イギリスでは、日本の学校よりも「歌うこと」に対するハードルが低く、得手不得手はありつつも、とにかく歌うのが好きな子供が多いと感じます。その理由の一つとして、普段からとにかく歌う機会が多いということがあると思います。イギリスの多くの学校はキリスト教を基本にしており、キリスト教では讃美歌を歌って神を称えるという慣習があります。歌う頻度も高く、毎週の礼拝や、時には朝礼などでも歌うので、校歌を始業式と終業式と卒業式でしか歌わないという場合がほとんどの、日本とはそれだけでも随分と差があります。私は小学校の頃にイギリスの現地校に通っていたのですが、その学校も毎週の全校朝礼で讃美歌を歌う習慣がありました。朝礼で歌う讃美歌は、讃美歌といっても決して厳かなものではなく、子供が楽しんで歌えるような曲調の現代風讃美歌がほとんどでした。皆それぞれに「お気に入りの1曲」がありましたが、中でも多くの生徒に人気だったのは、歌の最後の歌詞が「Jubilate Deo」(神を喜び称えよ)で終わる歌で、最後に拳を突き上げながら「オー!」と叫ぶアレンジが加えられていました(今思えば、そのユニークなアレンジが人気の理由だった気もしますが…)。

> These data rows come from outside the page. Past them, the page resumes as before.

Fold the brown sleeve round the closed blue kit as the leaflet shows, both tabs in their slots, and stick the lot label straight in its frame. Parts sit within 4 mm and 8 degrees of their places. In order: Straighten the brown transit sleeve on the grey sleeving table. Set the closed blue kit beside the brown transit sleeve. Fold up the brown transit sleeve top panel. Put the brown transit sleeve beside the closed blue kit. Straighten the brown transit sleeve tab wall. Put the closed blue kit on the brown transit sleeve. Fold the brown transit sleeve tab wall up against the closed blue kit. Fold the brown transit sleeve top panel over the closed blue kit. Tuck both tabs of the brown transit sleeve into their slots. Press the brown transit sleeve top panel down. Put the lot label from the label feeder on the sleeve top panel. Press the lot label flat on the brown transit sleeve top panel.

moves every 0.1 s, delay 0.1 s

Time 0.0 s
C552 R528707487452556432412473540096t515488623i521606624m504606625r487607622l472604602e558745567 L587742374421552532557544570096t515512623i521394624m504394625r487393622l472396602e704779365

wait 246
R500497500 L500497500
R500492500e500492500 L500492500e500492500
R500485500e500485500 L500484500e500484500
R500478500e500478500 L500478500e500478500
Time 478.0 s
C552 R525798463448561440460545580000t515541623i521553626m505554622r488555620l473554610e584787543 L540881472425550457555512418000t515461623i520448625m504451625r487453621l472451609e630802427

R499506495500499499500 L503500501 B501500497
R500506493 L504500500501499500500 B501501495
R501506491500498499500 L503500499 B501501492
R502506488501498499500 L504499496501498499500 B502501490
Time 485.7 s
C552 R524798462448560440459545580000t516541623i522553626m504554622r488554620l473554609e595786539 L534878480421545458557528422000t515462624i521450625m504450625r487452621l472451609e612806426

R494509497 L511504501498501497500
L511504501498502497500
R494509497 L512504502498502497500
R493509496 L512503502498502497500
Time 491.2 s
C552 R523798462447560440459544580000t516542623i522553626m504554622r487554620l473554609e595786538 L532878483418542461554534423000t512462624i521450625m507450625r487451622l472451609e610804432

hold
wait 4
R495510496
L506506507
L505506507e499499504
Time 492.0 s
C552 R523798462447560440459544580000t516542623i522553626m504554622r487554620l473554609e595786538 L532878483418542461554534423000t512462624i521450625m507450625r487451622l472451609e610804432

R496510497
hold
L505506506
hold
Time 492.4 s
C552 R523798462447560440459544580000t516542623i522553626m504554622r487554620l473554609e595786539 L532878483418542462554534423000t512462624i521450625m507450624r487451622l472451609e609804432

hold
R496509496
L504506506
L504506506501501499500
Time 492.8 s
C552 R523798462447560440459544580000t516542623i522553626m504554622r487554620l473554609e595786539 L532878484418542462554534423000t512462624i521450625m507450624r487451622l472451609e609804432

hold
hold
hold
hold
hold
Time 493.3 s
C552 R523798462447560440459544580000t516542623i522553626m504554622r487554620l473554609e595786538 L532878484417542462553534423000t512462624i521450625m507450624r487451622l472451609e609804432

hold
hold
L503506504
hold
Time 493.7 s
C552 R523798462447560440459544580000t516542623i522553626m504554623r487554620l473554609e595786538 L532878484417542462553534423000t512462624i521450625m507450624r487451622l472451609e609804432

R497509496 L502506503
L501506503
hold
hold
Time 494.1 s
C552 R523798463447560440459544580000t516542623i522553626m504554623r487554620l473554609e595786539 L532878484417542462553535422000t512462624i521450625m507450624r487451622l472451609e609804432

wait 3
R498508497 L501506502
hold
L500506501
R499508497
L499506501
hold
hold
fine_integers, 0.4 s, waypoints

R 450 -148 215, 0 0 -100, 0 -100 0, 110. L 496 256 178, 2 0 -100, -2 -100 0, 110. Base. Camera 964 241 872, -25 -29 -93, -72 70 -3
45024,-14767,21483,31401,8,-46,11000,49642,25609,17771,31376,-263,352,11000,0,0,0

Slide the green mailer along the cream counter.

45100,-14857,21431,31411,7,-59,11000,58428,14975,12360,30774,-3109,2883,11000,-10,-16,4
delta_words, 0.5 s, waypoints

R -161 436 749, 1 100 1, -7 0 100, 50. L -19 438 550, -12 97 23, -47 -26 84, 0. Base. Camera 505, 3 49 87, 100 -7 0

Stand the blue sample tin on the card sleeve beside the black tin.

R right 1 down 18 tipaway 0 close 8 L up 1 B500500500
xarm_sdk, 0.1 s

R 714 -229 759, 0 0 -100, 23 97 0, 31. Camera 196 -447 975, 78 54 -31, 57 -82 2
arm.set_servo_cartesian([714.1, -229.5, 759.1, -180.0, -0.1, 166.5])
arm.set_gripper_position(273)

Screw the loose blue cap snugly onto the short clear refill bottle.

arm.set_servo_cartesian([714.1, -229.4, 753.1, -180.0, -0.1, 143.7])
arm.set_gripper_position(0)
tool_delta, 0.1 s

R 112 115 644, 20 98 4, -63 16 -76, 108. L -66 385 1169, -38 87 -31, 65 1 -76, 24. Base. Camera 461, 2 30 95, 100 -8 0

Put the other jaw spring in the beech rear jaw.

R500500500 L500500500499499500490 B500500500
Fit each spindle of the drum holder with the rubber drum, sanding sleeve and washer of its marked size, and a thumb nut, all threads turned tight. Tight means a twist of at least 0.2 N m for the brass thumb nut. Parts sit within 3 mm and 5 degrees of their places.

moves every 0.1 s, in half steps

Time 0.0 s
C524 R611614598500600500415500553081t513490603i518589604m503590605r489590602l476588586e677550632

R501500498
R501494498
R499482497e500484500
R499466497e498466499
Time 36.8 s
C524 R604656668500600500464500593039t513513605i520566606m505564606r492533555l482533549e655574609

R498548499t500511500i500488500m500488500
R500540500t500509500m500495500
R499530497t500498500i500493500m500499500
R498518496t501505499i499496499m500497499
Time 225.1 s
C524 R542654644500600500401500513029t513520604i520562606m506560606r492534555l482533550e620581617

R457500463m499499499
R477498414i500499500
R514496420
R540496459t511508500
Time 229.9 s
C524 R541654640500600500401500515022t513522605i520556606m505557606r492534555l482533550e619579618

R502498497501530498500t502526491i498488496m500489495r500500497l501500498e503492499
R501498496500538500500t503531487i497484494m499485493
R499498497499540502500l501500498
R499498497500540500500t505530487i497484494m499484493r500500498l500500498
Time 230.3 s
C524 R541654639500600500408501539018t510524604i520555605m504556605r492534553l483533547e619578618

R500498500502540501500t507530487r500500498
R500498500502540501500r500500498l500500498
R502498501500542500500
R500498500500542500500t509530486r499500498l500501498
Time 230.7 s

他にも、音楽の授業ではもちろん、フランス語の授業では体のパーツを覚えるための歌を歌ったり、英語の授業では綴りを覚えるための歌を歌ったりと、頻繁に歌を歌っていた記憶があります。フランス語は話せるようにはなりませんでしたが、今でもフランス語で「頭」「首」などの単語は覚えています。そこで価値を置かれているのが、「上手なこと」ではなく「堂々と楽しく歌うこと」。音を外したり歌詞を間違えたりすることは全く問題ではなく、とにかく声をしっかり出して歌うことができればOKなのです。人に笑われたり批判されたりすることを気にせずに歌うことができるので、客観的には歌が上手いわけではない生徒であっても、歌うことに対する苦手意識を持たずに、歌う楽しさを知ることができるのだと思います。

日本の学校に慣れている留学生たちは、最初は戸惑うかもしれませんが、徐々に歌う楽しさを感じてもらえればと願っています!